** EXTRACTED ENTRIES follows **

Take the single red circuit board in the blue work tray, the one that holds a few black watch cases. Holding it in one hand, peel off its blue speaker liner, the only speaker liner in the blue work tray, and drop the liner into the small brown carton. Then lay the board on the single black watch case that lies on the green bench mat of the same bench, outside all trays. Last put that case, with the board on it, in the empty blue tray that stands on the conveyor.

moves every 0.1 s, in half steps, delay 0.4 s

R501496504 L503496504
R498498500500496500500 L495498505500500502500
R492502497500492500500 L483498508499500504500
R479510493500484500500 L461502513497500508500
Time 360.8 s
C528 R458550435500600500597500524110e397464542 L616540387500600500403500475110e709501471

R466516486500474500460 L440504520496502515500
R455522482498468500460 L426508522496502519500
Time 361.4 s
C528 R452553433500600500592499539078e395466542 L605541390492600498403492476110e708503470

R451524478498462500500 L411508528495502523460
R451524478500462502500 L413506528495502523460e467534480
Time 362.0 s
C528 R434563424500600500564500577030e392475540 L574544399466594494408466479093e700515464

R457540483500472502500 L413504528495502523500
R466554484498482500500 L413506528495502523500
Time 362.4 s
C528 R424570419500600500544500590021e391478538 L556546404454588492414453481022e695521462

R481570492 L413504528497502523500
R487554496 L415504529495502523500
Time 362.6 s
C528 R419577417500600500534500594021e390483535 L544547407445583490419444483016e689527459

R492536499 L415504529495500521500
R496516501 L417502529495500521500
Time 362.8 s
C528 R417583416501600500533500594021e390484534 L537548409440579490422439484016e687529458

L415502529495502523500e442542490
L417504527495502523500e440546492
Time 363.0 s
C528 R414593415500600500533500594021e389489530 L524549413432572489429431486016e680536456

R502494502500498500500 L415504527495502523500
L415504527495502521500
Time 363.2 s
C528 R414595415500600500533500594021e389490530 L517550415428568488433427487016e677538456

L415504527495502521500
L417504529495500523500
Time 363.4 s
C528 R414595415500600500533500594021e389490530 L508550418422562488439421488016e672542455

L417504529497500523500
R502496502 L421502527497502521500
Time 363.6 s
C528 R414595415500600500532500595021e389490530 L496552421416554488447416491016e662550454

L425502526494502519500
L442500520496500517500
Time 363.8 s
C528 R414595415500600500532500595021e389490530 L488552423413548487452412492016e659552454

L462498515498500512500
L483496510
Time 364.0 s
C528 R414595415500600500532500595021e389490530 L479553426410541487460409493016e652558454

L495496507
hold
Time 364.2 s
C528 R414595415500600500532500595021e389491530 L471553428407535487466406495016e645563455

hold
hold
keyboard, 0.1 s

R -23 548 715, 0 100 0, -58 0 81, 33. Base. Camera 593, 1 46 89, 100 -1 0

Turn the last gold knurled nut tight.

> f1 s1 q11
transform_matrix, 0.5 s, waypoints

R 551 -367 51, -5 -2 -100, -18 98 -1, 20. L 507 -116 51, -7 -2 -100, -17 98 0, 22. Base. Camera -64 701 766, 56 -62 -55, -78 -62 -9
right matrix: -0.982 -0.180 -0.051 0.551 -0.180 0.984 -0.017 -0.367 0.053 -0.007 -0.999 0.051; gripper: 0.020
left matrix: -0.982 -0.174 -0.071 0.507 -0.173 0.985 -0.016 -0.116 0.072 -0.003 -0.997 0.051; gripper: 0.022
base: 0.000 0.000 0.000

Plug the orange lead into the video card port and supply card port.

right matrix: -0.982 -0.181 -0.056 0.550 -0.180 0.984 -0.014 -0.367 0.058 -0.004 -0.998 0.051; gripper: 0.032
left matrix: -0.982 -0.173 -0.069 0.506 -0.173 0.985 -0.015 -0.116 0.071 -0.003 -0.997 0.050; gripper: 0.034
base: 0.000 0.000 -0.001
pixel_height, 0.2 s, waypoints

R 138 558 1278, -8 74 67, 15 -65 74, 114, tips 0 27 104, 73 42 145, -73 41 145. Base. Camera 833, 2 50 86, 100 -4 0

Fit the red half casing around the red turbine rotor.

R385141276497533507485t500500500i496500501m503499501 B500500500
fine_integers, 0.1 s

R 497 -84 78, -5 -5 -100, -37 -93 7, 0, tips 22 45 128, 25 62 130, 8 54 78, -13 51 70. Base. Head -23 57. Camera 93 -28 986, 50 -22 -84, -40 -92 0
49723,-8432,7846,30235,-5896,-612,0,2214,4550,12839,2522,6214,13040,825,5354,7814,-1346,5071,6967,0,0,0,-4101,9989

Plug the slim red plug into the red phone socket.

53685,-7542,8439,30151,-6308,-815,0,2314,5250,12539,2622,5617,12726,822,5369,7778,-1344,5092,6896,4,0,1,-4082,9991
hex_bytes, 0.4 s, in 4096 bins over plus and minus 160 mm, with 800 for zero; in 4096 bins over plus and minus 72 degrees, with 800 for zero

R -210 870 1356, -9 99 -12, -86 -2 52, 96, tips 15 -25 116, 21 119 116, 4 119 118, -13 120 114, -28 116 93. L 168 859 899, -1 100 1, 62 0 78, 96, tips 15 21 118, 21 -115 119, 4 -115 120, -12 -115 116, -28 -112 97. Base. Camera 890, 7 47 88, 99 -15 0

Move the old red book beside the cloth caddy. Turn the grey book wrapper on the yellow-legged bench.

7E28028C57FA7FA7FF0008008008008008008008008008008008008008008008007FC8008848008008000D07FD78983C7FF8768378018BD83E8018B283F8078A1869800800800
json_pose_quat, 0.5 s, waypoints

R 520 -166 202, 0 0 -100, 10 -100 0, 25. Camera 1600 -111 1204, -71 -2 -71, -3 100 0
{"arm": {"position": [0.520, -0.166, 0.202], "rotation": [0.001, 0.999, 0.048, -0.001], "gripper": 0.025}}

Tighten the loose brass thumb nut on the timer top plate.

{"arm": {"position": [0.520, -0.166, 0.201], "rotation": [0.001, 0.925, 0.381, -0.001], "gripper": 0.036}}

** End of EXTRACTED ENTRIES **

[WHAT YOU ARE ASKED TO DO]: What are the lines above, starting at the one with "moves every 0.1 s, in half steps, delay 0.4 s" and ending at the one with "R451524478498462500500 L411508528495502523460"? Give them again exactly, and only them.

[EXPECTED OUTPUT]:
moves every 0.1 s, in half steps, delay 0.4 s

R501496504 L503496504
R498498500500496500500 L495498505500500502500
R492502497500492500500 L483498508499500504500
R479510493500484500500 L461502513497500508500
Time 360.8 s
C528 R458550435500600500597500524110e397464542 L616540387500600500403500475110e709501471

R466516486500474500460 L440504520496502515500
R455522482498468500460 L426508522496502519500
Time 361.4 s
C528 R452553433500600500592499539078e395466542 L605541390492600498403492476110e708503470

R451524478498462500500 L411508528495502523460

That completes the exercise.